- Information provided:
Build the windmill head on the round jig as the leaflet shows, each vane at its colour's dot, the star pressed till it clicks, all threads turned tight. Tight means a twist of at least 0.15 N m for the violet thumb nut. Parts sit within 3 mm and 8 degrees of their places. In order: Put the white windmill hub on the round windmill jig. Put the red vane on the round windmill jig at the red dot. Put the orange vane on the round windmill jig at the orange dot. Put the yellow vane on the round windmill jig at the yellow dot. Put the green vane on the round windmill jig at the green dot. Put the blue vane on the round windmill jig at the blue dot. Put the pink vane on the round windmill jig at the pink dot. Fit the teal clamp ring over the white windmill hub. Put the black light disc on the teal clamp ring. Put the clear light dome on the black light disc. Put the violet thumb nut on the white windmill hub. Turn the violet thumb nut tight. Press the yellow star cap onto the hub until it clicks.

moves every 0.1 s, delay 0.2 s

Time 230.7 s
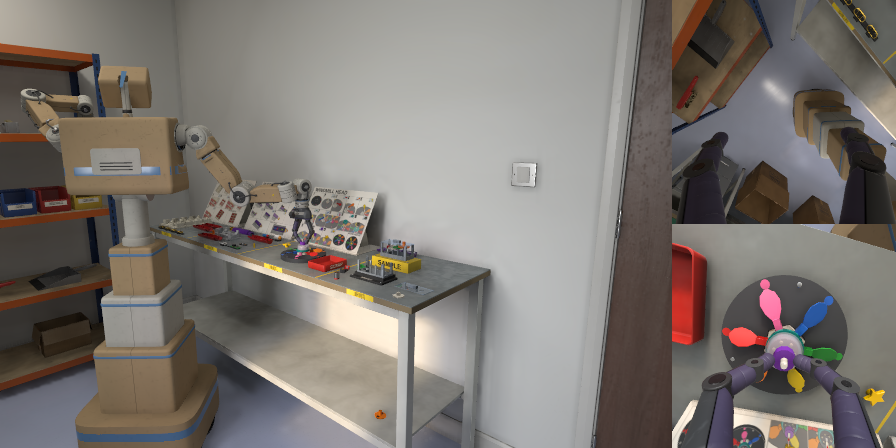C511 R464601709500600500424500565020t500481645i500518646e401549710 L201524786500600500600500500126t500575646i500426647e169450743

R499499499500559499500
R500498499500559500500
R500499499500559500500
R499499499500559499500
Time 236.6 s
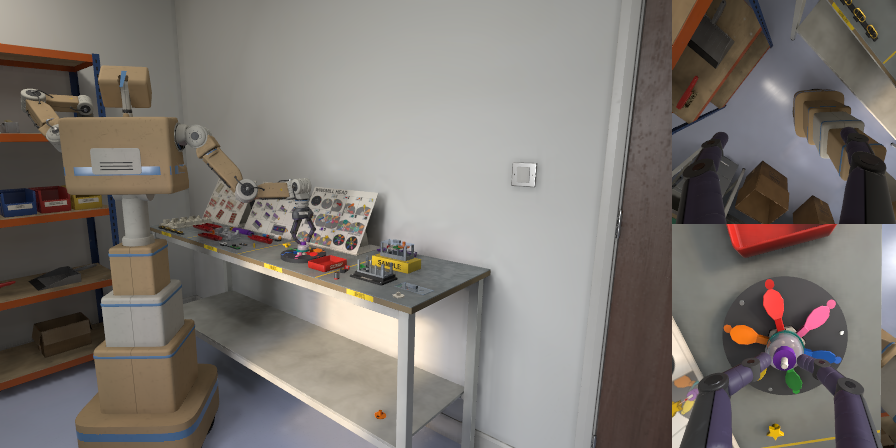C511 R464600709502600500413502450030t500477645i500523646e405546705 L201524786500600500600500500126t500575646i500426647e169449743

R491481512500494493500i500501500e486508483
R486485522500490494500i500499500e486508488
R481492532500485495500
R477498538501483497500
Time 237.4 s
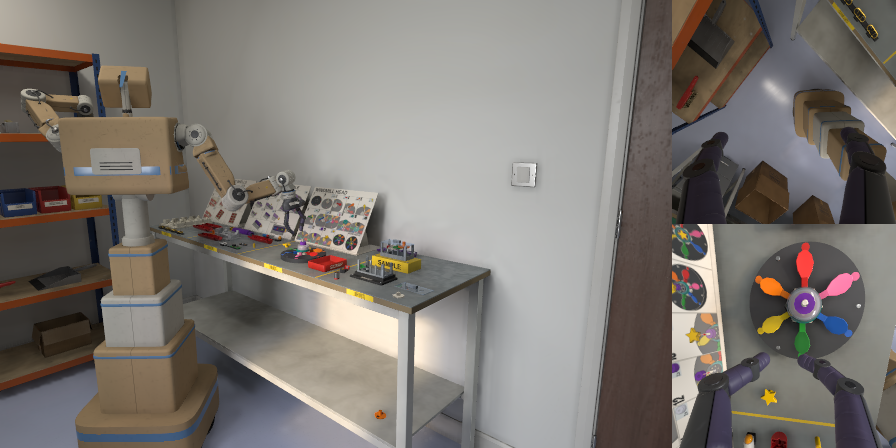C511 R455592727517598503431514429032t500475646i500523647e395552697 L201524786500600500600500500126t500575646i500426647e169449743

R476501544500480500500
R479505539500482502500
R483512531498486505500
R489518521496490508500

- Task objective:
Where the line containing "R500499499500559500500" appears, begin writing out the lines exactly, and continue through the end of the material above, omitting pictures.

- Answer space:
R500499499500559500500
R499499499500559499500
Time 236.6 s
C511 R464600709502600500413502450030t500477645i500523646e405546705 L201524786500600500600500500126t500575646i500426647e169449743

R491481512500494493500i500501500e486508483
R486485522500490494500i500499500e486508488
R481492532500485495500
R477498538501483497500
Time 237.4 s
C511 R455592727517598503431514429032t500475646i500523647e395552697 L201524786500600500600500500126t500575646i500426647e169449743

R476501544500480500500
R479505539500482502500
R483512531498486505500
R489518521496490508500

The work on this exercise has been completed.